この時の設備量が4,000万kW弱(3,976万kW)と計算している。

ただ,増やせば良いというものではなくて削減出来る火力発電(+原発)の費用と,太陽光発電の費用を比較する必要がある。
電力やってる連中は全員電力マネーに汚染された御用学者だろうから仕方が無いけど,固定費用の算出に際して原子力発電のコストを正確に記述していない事を考慮に入れる必要があるが,太陽光発電の限界費用=限界便益が釣り合う導入量は2014年の実際の設備量である1,400万kWと試算している。

以下,私見であるが,原発に関しては政府や電力会社に阿った原発有利の数字の誤魔化しをやめて出来るだけリスクを過大に取った数値で行くべきである。原発が停まってるから燃料費が3.4兆円も跳ね上がると言い放ってるけど,原発事故や最終処分場や中間処理施設や地元対策費と云った費用がまったく算入されてないのではないか?誰か概算で良いので原発に批判的ながら兎に角止めようではないスタンスの信頼出来る者が試算してくれないものであろうか?これまで原発や太陽光発電のR&Dに投下された費用に対する効果を習熟曲線に入れることでより原発に厳しい結果を見通せる筈である。

本稿では太陽光発電の習熟効果は極めて低い事が強調されており,市場競争の変化や産業全体のスピルオーバーは価格低下に於ける習熟効果ではないと強調されている(習熟効果以外は突発的な事項で継続して値段が下がると云う要素にはならないということか?)が,価格低下を惹き起こす要素としては別に習熟効果でなくとも良い筈で実際アメリカでは順調にコストが下がっている様で,そういうものを習熟曲線に変わる費用低減曲線として導入すべきではないのか?

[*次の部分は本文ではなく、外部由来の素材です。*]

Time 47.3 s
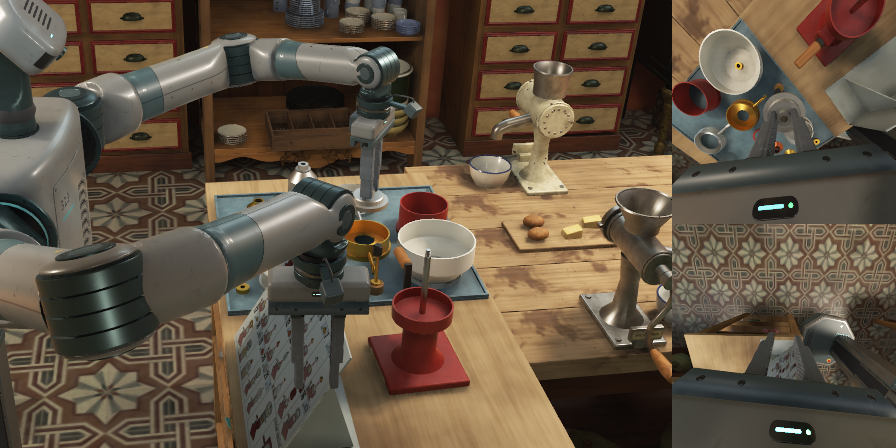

また冬を中心に荒天時の太陽光発電量不足が風力発電でカバー出来る可能性は十分にあるので,風力発電が対数の法則で十分カバー出来る想定も取り入れるべきである。現在,風力発電個別の不安定性ばかり強調されて風況の良い地域一円で発電施設が整備されたとすると確率的にあり得ない厳しい想定が置かれているように思われる。
風力発電は日本の複雑な地形によって十分に発電出来ていないと云う批判がある。風力発電の導入量と発電量を計算する場合にはそのノウハウの蓄積による稼働率の上昇を加味する必要があろう。

いずれにせよ太陽光発電は制度設計上も今後は蓄電池併設が必須になってきており冬場の電力供給量の後ろ倒しによる18-19時のピークの抑制が重要となってくる。
冬の夕方のピークは暖房が大きな要因の一つの筈だが,暖房に電気を使うのは可成り不効率な話しであって本来は都市ガスの役目の筈である。オール電化の歪んだ電力使用ではなく自由化によってガスなどと併せた割安な料金プランでの競争が思慮されるべきであろう。